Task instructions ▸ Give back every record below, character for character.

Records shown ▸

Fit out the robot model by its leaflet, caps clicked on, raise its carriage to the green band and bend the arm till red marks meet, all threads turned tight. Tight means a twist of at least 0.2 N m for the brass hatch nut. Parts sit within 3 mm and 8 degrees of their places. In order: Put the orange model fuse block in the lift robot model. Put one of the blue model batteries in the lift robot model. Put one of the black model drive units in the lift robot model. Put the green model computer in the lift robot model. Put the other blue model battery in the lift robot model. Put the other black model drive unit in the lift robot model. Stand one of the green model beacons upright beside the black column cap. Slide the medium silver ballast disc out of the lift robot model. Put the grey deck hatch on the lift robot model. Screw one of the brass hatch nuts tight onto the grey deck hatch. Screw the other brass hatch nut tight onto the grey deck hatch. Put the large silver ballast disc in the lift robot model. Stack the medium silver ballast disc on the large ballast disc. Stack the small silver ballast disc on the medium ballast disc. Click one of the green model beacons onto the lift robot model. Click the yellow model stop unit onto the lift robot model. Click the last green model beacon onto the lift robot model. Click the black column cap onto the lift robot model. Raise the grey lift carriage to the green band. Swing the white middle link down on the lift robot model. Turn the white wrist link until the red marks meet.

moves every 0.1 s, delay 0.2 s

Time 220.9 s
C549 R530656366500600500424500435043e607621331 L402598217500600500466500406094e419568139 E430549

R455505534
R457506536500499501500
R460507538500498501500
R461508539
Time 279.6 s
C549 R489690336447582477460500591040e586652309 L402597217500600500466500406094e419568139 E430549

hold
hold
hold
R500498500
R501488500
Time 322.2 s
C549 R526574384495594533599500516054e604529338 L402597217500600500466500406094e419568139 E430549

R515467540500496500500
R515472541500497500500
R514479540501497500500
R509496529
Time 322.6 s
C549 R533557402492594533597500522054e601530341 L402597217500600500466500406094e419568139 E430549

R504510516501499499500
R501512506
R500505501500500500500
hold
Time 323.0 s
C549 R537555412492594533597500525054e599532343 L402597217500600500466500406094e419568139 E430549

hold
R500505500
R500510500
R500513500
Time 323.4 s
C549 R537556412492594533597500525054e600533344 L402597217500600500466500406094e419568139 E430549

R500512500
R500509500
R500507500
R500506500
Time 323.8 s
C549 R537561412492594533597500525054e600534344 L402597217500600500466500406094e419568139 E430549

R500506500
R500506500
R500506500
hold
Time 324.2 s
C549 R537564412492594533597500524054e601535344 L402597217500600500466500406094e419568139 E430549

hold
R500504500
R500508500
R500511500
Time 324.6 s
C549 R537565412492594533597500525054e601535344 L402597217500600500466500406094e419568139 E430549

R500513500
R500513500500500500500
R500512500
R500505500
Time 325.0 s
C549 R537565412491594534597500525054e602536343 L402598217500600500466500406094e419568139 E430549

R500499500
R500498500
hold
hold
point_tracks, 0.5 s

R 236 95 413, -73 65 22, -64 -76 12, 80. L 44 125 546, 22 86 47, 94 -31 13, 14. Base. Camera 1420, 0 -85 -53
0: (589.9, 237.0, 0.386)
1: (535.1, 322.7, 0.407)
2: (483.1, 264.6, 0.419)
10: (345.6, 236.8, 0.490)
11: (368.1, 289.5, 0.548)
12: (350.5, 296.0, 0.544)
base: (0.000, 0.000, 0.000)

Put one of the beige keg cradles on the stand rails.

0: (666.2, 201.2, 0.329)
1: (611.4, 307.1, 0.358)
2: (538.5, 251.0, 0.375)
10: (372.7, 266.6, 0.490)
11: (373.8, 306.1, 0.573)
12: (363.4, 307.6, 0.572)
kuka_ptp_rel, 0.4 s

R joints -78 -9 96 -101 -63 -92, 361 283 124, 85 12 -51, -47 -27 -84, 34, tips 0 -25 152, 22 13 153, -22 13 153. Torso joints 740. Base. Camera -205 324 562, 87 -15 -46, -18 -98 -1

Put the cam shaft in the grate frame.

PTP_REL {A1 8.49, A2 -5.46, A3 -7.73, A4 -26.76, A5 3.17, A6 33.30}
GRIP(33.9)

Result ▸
Fit out the robot model by its leaflet, caps clicked on, raise its carriage to the green band and bend the arm till red marks meet, all threads turned tight. Tight means a twist of at least 0.2 N m for the brass hatch nut. Parts sit within 3 mm and 8 degrees of their places. In order: Put the orange model fuse block in the lift robot model. Put one of the blue model batteries in the lift robot model. Put one of the black model drive units in the lift robot model. Put the green model computer in the lift robot model. Put the other blue model battery in the lift robot model. Put the other black model drive unit in the lift robot model. Stand one of the green model beacons upright beside the black column cap. Slide the medium silver ballast disc out of the lift robot model. Put the grey deck hatch on the lift robot model. Screw one of the brass hatch nuts tight onto the grey deck hatch. Screw the other brass hatch nut tight onto the grey deck hatch. Put the large silver ballast disc in the lift robot model. Stack the medium silver ballast disc on the large ballast disc. Stack the small silver ballast disc on the medium ballast disc. Click one of the green model beacons onto the lift robot model. Click the yellow model stop unit onto the lift robot model. Click the last green model beacon onto the lift robot model. Click the black column cap onto the lift robot model. Raise the grey lift carriage to the green band. Swing the white middle link down on the lift robot model. Turn the white wrist link until the red marks meet.

moves every 0.1 s, delay 0.2 s

Time 220.9 s
C549 R530656366500600500424500435043e607621331 L402598217500600500466500406094e419568139 E430549

R455505534
R457506536500499501500
R460507538500498501500
R461508539
Time 279.6 s
C549 R489690336447582477460500591040e586652309 L402597217500600500466500406094e419568139 E430549

hold
hold
hold
R500498500
R501488500
Time 322.2 s
C549 R526574384495594533599500516054e604529338 L402597217500600500466500406094e419568139 E430549

R515467540500496500500
R515472541500497500500
R514479540501497500500
R509496529
Time 322.6 s
C549 R533557402492594533597500522054e601530341 L402597217500600500466500406094e419568139 E430549

R504510516501499499500
R501512506
R500505501500500500500
hold
Time 323.0 s
C549 R537555412492594533597500525054e599532343 L402597217500600500466500406094e419568139 E430549

hold
R500505500
R500510500
R500513500
Time 323.4 s
C549 R537556412492594533597500525054e600533344 L402597217500600500466500406094e419568139 E430549

R500512500
R500509500
R500507500
R500506500
Time 323.8 s
C549 R537561412492594533597500525054e600534344 L402597217500600500466500406094e419568139 E430549

R500506500
R500506500
R500506500
hold
Time 324.2 s
C549 R537564412492594533597500524054e601535344 L402597217500600500466500406094e419568139 E430549

hold
R500504500
R500508500
R500511500
Time 324.6 s
C549 R537565412492594533597500525054e601535344 L402597217500600500466500406094e419568139 E430549

R500513500
R500513500500500500500
R500512500
R500505500
Time 325.0 s
C549 R537565412491594534597500525054e602536343 L402598217500600500466500406094e419568139 E430549

R500499500
R500498500
hold
hold
point_tracks, 0.5 s

R 236 95 413, -73 65 22, -64 -76 12, 80. L 44 125 546, 22 86 47, 94 -31 13, 14. Base. Camera 1420, 0 -85 -53
0: (589.9, 237.0, 0.386)
1: (535.1, 322.7, 0.407)
2: (483.1, 264.6, 0.419)
10: (345.6, 236.8, 0.490)
11: (368.1, 289.5, 0.548)
12: (350.5, 296.0, 0.544)
base: (0.000, 0.000, 0.000)

Put one of the beige keg cradles on the stand rails.

0: (666.2, 201.2, 0.329)
1: (611.4, 307.1, 0.358)
2: (538.5, 251.0, 0.375)
10: (372.7, 266.6, 0.490)
11: (373.8, 306.1, 0.573)
12: (363.4, 307.6, 0.572)
kuka_ptp_rel, 0.4 s

R joints -78 -9 96 -101 -63 -92, 361 283 124, 85 12 -51, -47 -27 -84, 34, tips 0 -25 152, 22 13 153, -22 13 153. Torso joints 740. Base. Camera -205 324 562, 87 -15 -46, -18 -98 -1

Put the cam shaft in the grate frame.

PTP_REL {A1 8.49, A2 -5.46, A3 -7.73, A4 -26.76, A5 3.17, A6 33.30}
GRIP(33.9)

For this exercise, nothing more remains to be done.